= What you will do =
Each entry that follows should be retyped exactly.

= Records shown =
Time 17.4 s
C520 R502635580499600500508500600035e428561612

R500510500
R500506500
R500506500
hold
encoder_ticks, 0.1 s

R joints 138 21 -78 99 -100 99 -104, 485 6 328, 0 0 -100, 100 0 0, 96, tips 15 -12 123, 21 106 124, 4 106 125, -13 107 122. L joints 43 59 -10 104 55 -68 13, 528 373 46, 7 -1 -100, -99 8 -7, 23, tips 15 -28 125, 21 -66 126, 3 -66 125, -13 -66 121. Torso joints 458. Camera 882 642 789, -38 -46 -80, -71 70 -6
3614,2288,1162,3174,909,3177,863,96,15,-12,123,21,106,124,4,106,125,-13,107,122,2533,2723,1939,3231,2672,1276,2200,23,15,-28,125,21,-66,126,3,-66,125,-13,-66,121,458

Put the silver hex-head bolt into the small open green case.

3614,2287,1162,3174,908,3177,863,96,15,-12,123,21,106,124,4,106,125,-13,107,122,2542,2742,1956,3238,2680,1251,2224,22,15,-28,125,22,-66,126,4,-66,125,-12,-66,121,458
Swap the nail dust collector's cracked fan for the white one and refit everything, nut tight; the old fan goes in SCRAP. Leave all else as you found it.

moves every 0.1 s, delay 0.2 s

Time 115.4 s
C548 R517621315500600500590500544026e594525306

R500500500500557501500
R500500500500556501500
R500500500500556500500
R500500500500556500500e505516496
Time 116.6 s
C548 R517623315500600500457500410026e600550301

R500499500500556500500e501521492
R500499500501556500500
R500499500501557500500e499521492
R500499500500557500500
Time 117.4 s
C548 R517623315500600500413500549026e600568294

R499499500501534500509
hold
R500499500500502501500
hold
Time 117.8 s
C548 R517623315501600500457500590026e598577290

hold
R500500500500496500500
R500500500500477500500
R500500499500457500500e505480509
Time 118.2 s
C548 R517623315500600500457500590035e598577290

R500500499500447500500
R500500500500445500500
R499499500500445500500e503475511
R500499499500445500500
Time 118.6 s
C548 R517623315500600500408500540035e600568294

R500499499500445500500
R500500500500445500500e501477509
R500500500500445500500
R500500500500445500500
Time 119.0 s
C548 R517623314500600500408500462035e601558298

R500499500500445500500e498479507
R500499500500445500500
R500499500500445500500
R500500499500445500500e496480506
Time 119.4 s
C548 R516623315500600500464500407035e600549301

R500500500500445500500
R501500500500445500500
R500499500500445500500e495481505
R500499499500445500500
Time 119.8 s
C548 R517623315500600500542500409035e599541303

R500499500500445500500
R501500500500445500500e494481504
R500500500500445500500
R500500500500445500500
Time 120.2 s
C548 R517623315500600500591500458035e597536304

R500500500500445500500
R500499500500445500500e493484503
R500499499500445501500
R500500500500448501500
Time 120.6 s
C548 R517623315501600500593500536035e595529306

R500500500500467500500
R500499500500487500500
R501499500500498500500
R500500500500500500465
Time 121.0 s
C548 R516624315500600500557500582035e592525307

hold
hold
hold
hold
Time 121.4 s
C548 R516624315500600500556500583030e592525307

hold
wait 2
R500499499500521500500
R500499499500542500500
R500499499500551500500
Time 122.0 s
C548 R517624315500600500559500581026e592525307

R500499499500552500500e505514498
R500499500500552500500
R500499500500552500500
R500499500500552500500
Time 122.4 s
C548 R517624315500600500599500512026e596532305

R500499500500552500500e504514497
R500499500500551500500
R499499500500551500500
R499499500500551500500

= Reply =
Time 17.4 s
C520 R502635580499600500508500600035e428561612

R500510500
R500506500
R500506500
hold
encoder_ticks, 0.1 s

R joints 138 21 -78 99 -100 99 -104, 485 6 328, 0 0 -100, 100 0 0, 96, tips 15 -12 123, 21 106 124, 4 106 125, -13 107 122. L joints 43 59 -10 104 55 -68 13, 528 373 46, 7 -1 -100, -99 8 -7, 23, tips 15 -28 125, 21 -66 126, 3 -66 125, -13 -66 121. Torso joints 458. Camera 882 642 789, -38 -46 -80, -71 70 -6
3614,2288,1162,3174,909,3177,863,96,15,-12,123,21,106,124,4,106,125,-13,107,122,2533,2723,1939,3231,2672,1276,2200,23,15,-28,125,21,-66,126,3,-66,125,-13,-66,121,458

Put the silver hex-head bolt into the small open green case.

3614,2287,1162,3174,908,3177,863,96,15,-12,123,21,106,124,4,106,125,-13,107,122,2542,2742,1956,3238,2680,1251,2224,22,15,-28,125,22,-66,126,4,-66,125,-12,-66,121,458
Swap the nail dust collector's cracked fan for the white one and refit everything, nut tight; the old fan goes in SCRAP. Leave all else as you found it.

moves every 0.1 s, delay 0.2 s

Time 115.4 s
C548 R517621315500600500590500544026e594525306

R500500500500557501500
R500500500500556501500
R500500500500556500500
R500500500500556500500e505516496
Time 116.6 s
C548 R517623315500600500457500410026e600550301

R500499500500556500500e501521492
R500499500501556500500
R500499500501557500500e499521492
R500499500500557500500
Time 117.4 s
C548 R517623315500600500413500549026e600568294

R499499500501534500509
hold
R500499500500502501500
hold
Time 117.8 s
C548 R517623315501600500457500590026e598577290

hold
R500500500500496500500
R500500500500477500500
R500500499500457500500e505480509
Time 118.2 s
C548 R517623315500600500457500590035e598577290

R500500499500447500500
R500500500500445500500
R499499500500445500500e503475511
R500499499500445500500
Time 118.6 s
C548 R517623315500600500408500540035e600568294

R500499499500445500500
R500500500500445500500e501477509
R500500500500445500500
R500500500500445500500
Time 119.0 s
C548 R517623314500600500408500462035e601558298

R500499500500445500500e498479507
R500499500500445500500
R500499500500445500500
R500500499500445500500e496480506
Time 119.4 s
C548 R516623315500600500464500407035e600549301

R500500500500445500500
R501500500500445500500
R500499500500445500500e495481505
R500499499500445500500
Time 119.8 s
C548 R517623315500600500542500409035e599541303

R500499500500445500500
R501500500500445500500e494481504
R500500500500445500500
R500500500500445500500
Time 120.2 s
C548 R517623315500600500591500458035e597536304

R500500500500445500500
R500499500500445500500e493484503
R500499499500445501500
R500500500500448501500
Time 120.6 s
C548 R517623315501600500593500536035e595529306

R500500500500467500500
R500499500500487500500
R501499500500498500500
R500500500500500500465
Time 121.0 s
C548 R516624315500600500557500582035e592525307

hold
hold
hold
hold
Time 121.4 s
C548 R516624315500600500556500583030e592525307

hold
wait 2
R500499499500521500500
R500499499500542500500
R500499499500551500500
Time 122.0 s
C548 R517624315500600500559500581026e592525307

R500499499500552500500e505514498
R500499500500552500500
R500499500500552500500
R500499500500552500500
Time 122.4 s
C548 R517624315500600500599500512026e596532305

R500499500500552500500e504514497
R500499500500551500500
R499499500500551500500
R499499500500551500500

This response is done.